À Kindu, capitale de la province du Maniema, le soleil couchant ne signale pas seulement la rupture du jeûne pour la communauté musulmane. Il sonne aussi l’heure d’une intense activité économique qui pulse dans les artères de la ville, transformant le mois sacré du Ramadan en une véritable saison commerciale. Salufa Tantine, les mains plongées dans des sacs de farine de maïs sur son étal du marché, le confirme d’une voix teintée d’un mélange de satisfaction et de lucidité : « Le Ramadan est pour nous un mois d’affaires. Il y a des changements dans notre manière de vendre. » Mais son sourire se tempère rapidement. « Nous constatons que l’argent ne circule pas vraiment, car beaucoup de musulmans reçoivent des dons, et les autres achètent petit à petit. » Ce témoignage, simple et direct, résume toute l’ambivalence de cette période : une ruée vers les denrées de base qui ne se traduit pas toujours par une manne financière pour les petits commerçants.

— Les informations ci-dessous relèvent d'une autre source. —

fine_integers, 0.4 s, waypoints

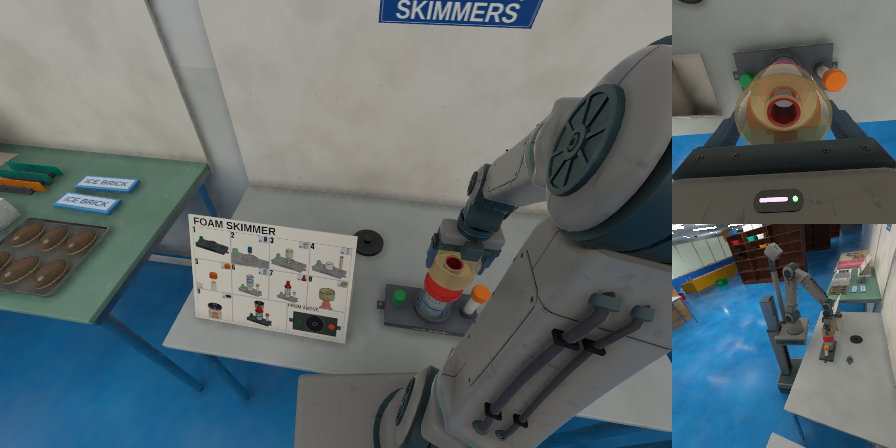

L’effervescence est pourtant bien réelle. Dès la fin de l’après-midi, l’atmosphère se tend d’une énergie particulière autour de la mosquée centrale et dans les marchés. Les fidèles, pressés par l’heure de l’iftar, le repas de rupture du jeûne, déferlent pour s’approvisionner. Les produits phares ? Bananes plantains, manioc, patates douces, arachides et farines diverses. Ces aliments locaux, nourriciers et économiques, constituent le socle des repas pris en commun. Bijoux Nyota, qui vend du manioc et des bananes à proximité des lieux de culte, observe cette ruée quotidienne : « Les femmes musulmanes achètent surtout des bananes, du manioc et des bananes plantains. » Cette demande ciblée oblige les vendeurs à une réorganisation complète de leur travail : stocks ajustés avec minutie, horaires prolongés bien au-delà du crépuscule, et stratégies commerciales recalibrées pour capter ce flux de clients ponctuels mais pressés.
Comment expliquer cette effervescence ? Le Ramadan au Maniema, souvent présenté comme le berceau de l’islam en République démocratique du Congo, dépasse largement le cadre strictement religieux. Il devient un phénomène socio-économique structurant. La pratique du jeûne, couplée à l’impératif de solidarité (zakat), redessine les circuits de consommation. Les familles, souvent modestes, privilégient les produits locaux et abordables pour leurs repas du soir, renforçant ainsi la résilience des circuits courts. Cette dynamique crée une bouffée d’oxygène pour des centaines de producteurs et de vendeurs de l’arrière-pays. L’économie Ramadan en RDC révèle ici son visage le plus concret : une économie du quotidien, de la subsistance, qui pulse au rythme des prières et des partages.
Mais cette ruée vers les marchés soulève une question cruciale : dans un contexte où la demande explose, les prix suivent-ils la même courbe ascendante ? Contre toute attente, la tendance observée à Kindu cette année est à la stabilité. Malgré la pression sur les denrées de base comme le sucre, le soja ou la farine de maïs, les étals affichent des tarifs qui ne flambent pas. Cette stabilité relative des prix est un élément clé pour préserver le pouvoir d’achat des familles congolaises, déjà sévèrement mis à mal par l’inflation et les difficultés structurelles. Elle permet à la solidarité musulmane en RDC de s’exprimer pleinement, sans être étouffée par une spéculation qui rendrait les dons et les repas communautaires inaccessibles. Est-ce le résultat d’une régulation informelle, d’un sens aigu de la responsabilité collective en période de foi, ou simplement d’une offre suffisante ? La question mérite d’être posée, tant cette stabilité contraste avec les habitudes de flambée des prix lors des périodes de forte demande dans d’autres secteurs.
Finalement, le Ramadan au Maniema peint le tableau d’une société qui négocie, avec pragmatisme et foi, l’équilibre délicat entre spiritualité et nécessité économique. D’un côté, les commerçants comme Salufa adaptent leur gagne-pain aux rituels religieux, espérant une rémunération juste de leur labeur. De l’autre, les fidèles cherchent à honorer leurs obligations sans sombrer dans la précarité. Cette interdépendance crée une cohésion sociale unique. Le commerce pendant le Ramadan au Congo n’est donc pas une simple transaction ; c’est un lien qui se renoue chaque soir, un cycle où la nourriture qui rompt le jeûne est aussi celle qui fait vivre des familles de vendeurs. En cette période de jeûne à Kindu et dans tout le Maniema, la recherche de l’essentiel – pour le corps et pour l’âme – révèle les mécanismes de résilience d’une communauté. Elle montre comment une tradition religieuse peut, temporairement, infléchir les règles du marché et rappeler que l’économie, au fond, est d’abord une affaire humaine.